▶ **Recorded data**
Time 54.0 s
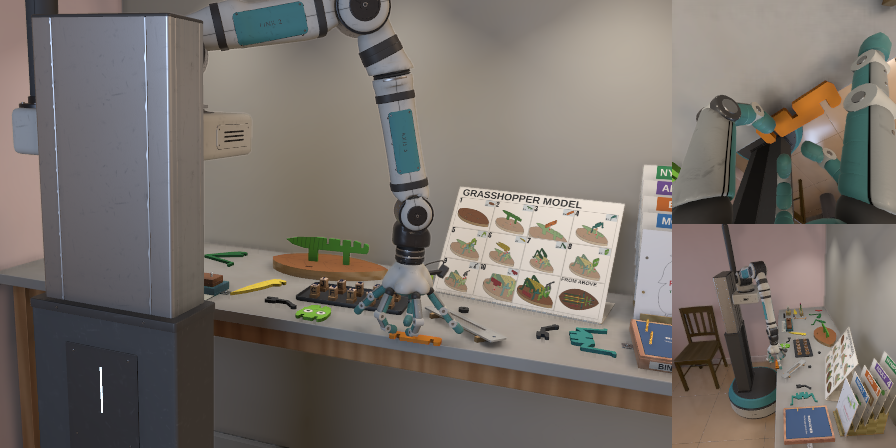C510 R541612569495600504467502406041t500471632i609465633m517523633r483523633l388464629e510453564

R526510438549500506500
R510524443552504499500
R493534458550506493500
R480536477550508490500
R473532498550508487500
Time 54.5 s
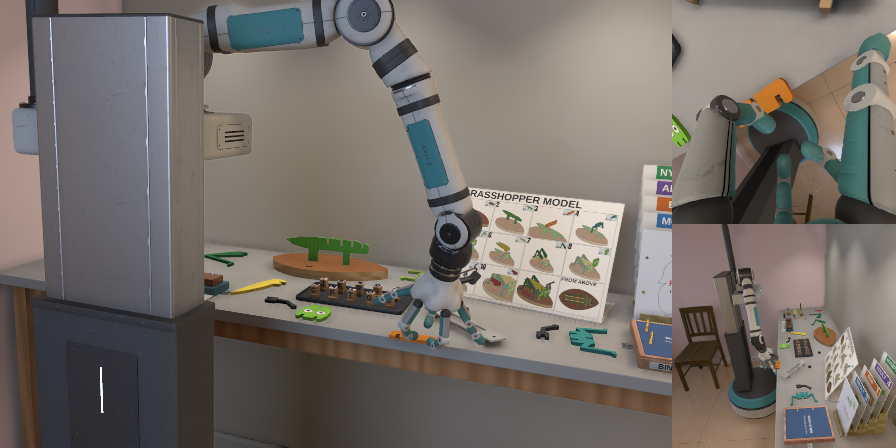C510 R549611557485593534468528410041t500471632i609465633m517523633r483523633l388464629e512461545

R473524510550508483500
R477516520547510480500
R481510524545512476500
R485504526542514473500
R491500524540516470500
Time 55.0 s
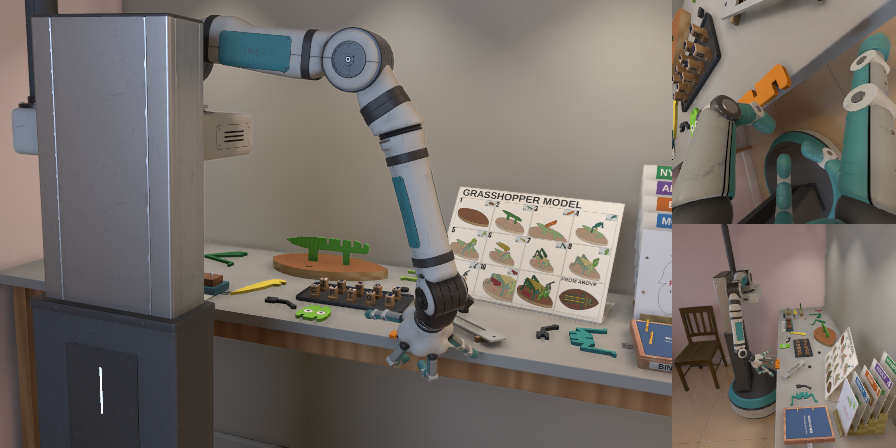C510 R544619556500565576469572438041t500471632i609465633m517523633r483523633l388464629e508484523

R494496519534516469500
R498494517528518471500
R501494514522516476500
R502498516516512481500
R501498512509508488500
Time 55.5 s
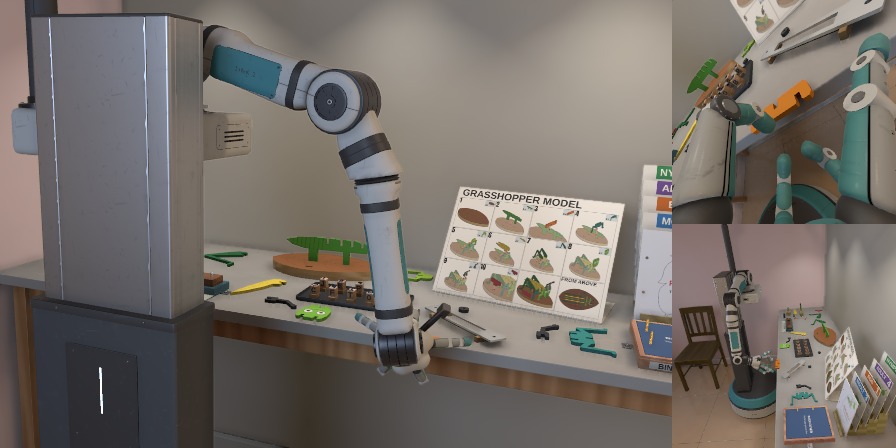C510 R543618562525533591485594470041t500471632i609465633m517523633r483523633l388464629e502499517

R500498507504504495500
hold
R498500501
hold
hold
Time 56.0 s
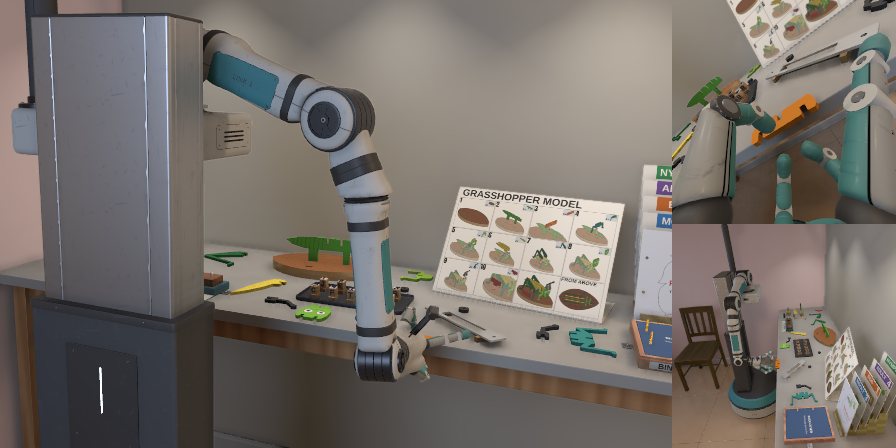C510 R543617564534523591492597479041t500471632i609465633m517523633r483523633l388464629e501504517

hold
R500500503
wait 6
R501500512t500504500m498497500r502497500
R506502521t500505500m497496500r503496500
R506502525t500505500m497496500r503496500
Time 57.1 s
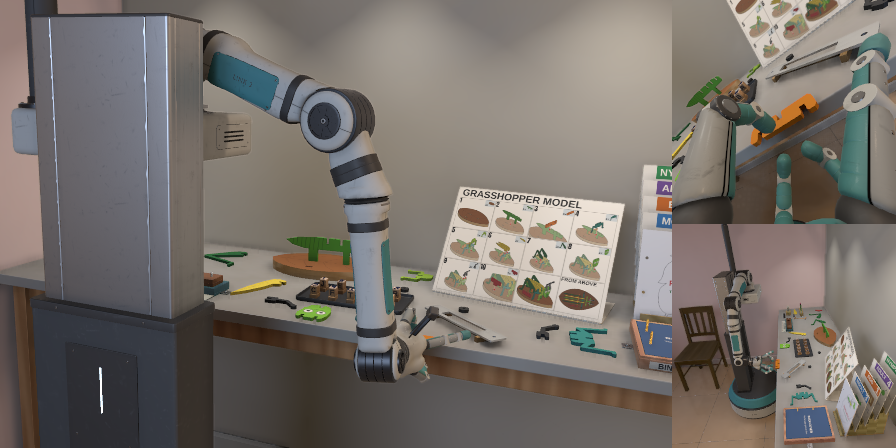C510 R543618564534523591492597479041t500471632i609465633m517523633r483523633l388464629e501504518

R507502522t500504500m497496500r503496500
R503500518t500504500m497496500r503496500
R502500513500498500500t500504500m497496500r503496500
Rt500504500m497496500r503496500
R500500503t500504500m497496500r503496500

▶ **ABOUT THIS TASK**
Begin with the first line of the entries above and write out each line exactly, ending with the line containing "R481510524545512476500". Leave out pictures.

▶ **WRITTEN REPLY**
Time 54.0 s
C510 R541612569495600504467502406041t500471632i609465633m517523633r483523633l388464629e510453564

R526510438549500506500
R510524443552504499500
R493534458550506493500
R480536477550508490500
R473532498550508487500
Time 54.5 s
C510 R549611557485593534468528410041t500471632i609465633m517523633r483523633l388464629e512461545

R473524510550508483500
R477516520547510480500
R481510524545512476500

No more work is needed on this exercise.